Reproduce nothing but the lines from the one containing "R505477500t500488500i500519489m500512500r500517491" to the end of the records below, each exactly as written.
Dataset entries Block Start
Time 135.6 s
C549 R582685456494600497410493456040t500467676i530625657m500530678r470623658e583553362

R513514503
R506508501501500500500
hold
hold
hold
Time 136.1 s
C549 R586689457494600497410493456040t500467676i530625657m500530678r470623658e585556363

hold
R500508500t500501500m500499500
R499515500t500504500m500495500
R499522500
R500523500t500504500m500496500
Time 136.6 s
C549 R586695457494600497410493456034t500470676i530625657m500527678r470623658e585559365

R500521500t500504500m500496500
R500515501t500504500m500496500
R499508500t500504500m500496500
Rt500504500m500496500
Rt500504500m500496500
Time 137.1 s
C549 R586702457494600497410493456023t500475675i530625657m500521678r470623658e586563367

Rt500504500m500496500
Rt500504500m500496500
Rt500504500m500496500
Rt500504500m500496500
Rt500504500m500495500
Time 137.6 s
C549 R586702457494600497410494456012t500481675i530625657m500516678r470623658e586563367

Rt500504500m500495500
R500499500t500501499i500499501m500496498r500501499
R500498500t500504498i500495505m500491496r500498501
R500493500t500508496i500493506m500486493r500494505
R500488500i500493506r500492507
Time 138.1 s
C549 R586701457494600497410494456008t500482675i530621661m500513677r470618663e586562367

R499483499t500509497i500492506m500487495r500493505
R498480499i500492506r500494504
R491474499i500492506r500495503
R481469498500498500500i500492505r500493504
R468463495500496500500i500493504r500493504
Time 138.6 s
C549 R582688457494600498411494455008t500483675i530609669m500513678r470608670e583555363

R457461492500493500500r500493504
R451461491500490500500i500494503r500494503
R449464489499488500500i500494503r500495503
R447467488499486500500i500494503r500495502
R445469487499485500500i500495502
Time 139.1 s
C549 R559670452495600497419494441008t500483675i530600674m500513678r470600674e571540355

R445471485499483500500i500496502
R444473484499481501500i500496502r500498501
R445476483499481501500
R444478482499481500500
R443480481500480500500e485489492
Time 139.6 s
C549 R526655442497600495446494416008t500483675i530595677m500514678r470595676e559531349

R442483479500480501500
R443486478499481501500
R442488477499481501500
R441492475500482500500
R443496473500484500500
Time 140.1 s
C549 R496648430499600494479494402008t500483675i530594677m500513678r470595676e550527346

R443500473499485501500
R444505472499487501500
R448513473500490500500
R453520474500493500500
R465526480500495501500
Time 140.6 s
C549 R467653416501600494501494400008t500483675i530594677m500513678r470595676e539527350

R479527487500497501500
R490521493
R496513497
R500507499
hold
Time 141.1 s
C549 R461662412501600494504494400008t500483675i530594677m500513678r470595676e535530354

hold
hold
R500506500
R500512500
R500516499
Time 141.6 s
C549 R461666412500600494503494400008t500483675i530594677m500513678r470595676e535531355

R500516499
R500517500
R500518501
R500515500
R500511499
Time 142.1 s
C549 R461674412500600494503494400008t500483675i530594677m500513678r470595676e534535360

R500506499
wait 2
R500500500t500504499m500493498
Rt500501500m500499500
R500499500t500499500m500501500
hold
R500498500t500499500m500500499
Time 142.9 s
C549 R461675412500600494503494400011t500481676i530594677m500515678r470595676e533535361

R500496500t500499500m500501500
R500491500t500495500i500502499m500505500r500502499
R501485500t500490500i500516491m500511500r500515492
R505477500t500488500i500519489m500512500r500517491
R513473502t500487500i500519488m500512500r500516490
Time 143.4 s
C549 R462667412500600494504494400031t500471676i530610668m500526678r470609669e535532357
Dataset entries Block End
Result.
R505477500t500488500i500519489m500512500r500517491
R513473502t500487500i500519488m500512500r500516490
Time 143.4 s
C549 R462667412500600494504494400031t500471676i530610668m500526678r470609669e535532357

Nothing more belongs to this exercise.